4. However, as a result of examining the records, No. 1 and No. 2 (No. 2) among those adopted by the court below in this case, are related to the registration relation to the site of this case and the status relation between the defendant New York and the deceased, and each of the evidence No. 3 (No. 3) was used as documentary evidence in the civil records of the previous lawsuit, and its credibility or probative value is not acknowledged in the judgment of the relevant lawsuit.

On the other hand, the testimony of Park Jong-chul evidence 4-1 to 4 and the witness at the court of first instance was newly examined in this case, but the above Park Jong-chul was a witness who was given a testimony (as evidence 3-38) in the previous lawsuit as the plaintiff's wife, but was not new.

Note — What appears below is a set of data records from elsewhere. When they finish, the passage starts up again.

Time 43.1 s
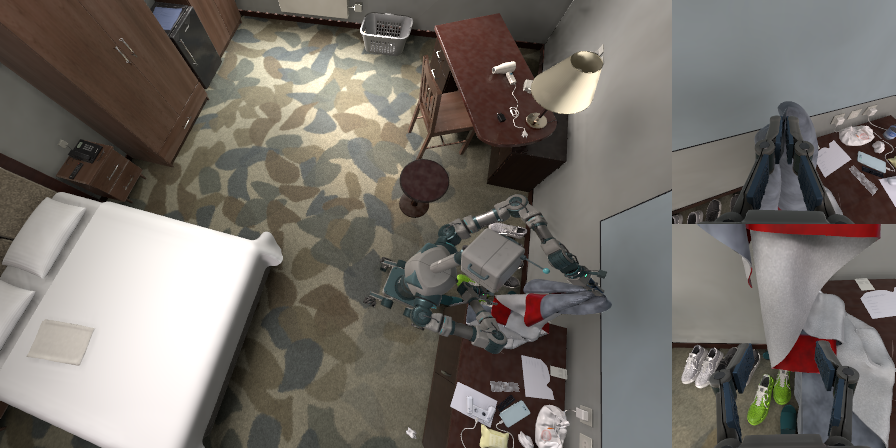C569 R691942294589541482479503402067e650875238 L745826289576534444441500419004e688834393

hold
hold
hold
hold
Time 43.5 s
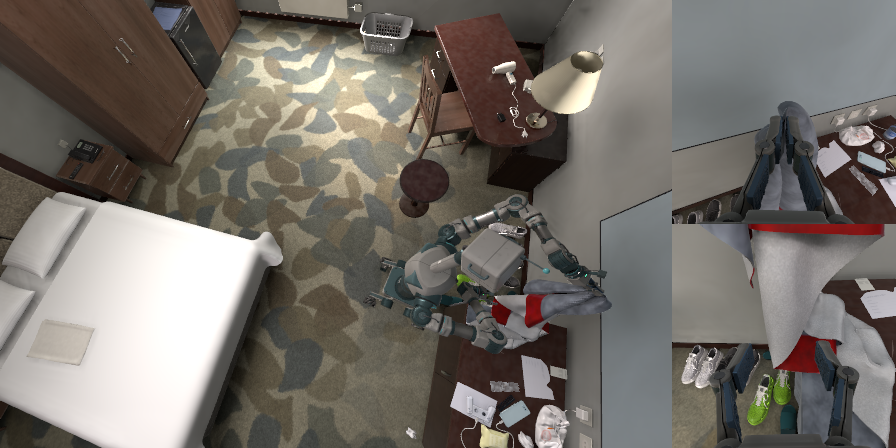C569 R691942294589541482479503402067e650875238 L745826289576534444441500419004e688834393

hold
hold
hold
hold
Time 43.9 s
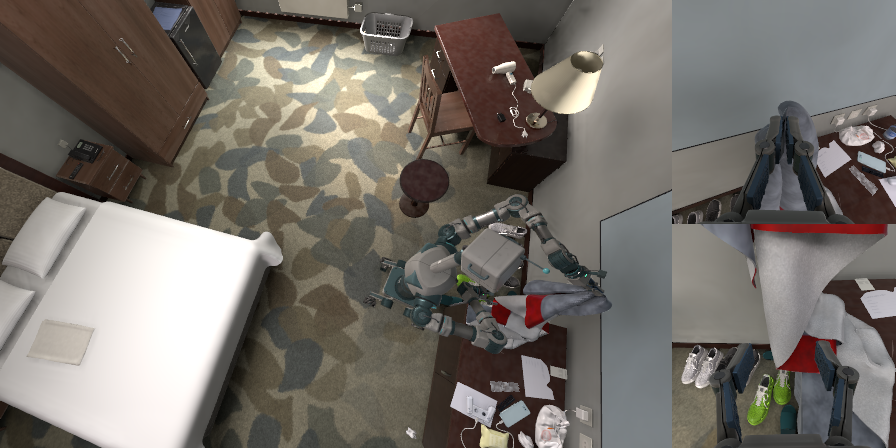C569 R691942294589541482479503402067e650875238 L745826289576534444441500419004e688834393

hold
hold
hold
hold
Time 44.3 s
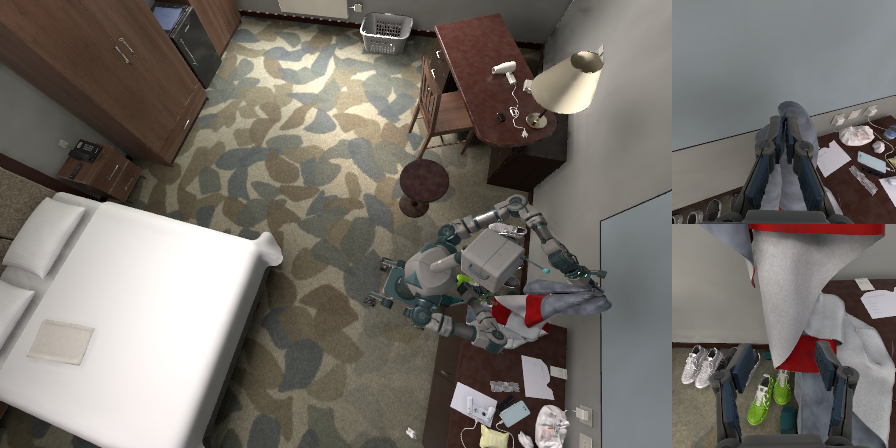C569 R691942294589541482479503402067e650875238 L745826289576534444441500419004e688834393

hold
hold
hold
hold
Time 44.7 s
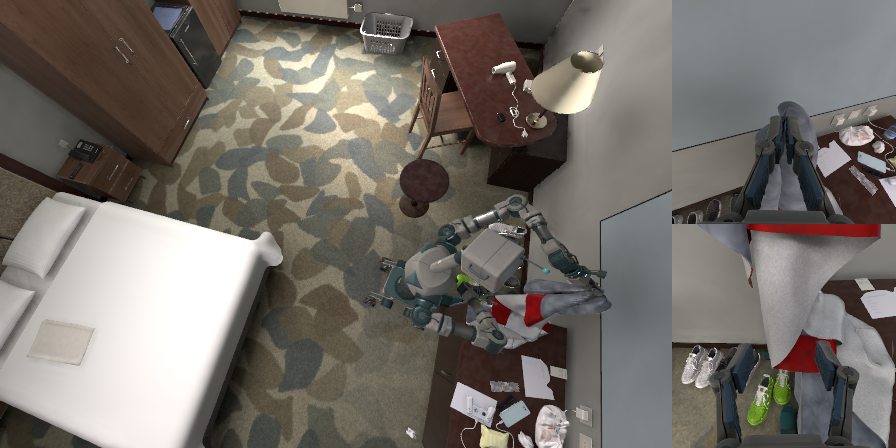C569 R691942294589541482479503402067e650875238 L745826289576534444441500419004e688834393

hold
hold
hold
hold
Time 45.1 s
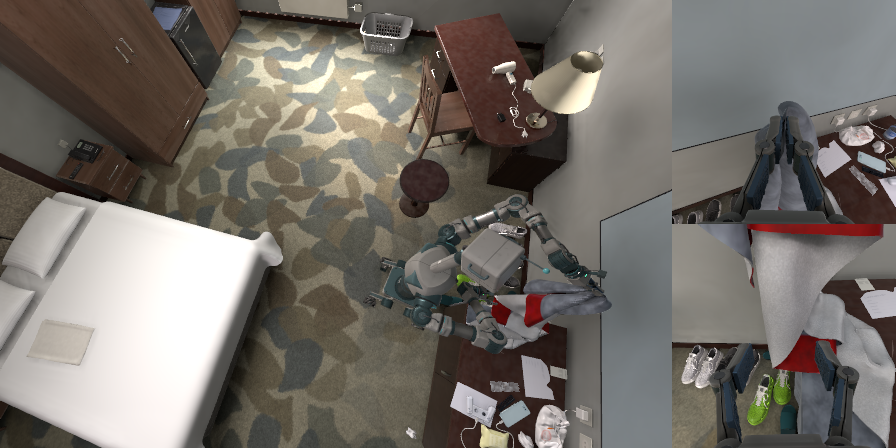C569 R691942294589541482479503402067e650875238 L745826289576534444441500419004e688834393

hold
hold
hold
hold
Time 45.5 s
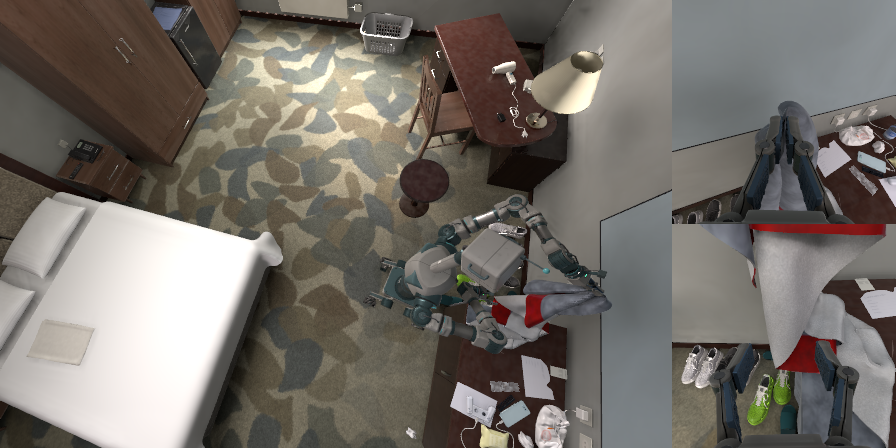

The plaintiff's cashier's checks of KRW 10,00,00 which are confirmed to have been withdrawn on December 21, 1981 from the bill custody passbook (Evidence 3-5) of Busan Investment Finance Corporation (Evidence 3-6) to the bill custody passbook (Evidence 3-75) of the plaintiff's Busan Investment Finance Corporation (Evidence 4-3-3) are deposited in the deposit account book of the Gangseo-si, which is the position of the seller of the land of this case, and the first instance court's ambling witness also testified such contents. However, according to the records, although the plaintiff stated that he paid the purchase money in cash in the criminal complaint case related to this case, the plaintiff did not have asserted that he paid part of the purchase money as the above cashier's checks (Evidence 3-9-9), and there was no testimony of the previous ambling 300,000 won (Evidence 3-10,000 won) and there was no testimony of the above ambling 30,000.

In doing so, it is difficult to view that the above evidence Nos. 4-1 to 4 was newly submitted in the lawsuit of this case and again testified that it is the above stuff, and it constitutes a case where there are circumstances to find facts different from the facts recognized in the previous lawsuit.

It is not clear that the Plaintiff’s assertion that the Plaintiff would return the registration of ownership transfer to the Plaintiff after six months from the date of the title trust under the old title trust that the Plaintiff sold the house within six months and the house had many taxes, such as capital gains tax, etc., and that it would have been given KRW 33,400,000 to purchase fake real estate in gold 21,00,000.

5. Therefore, the judgment of the court below is not erroneous in the misapprehension of the rules of evidence, but it is so decided as per Disposition by the assent of all participating Justices on the bench. Therefore, the judgment of the court below is reversed and the case is remanded to the court below.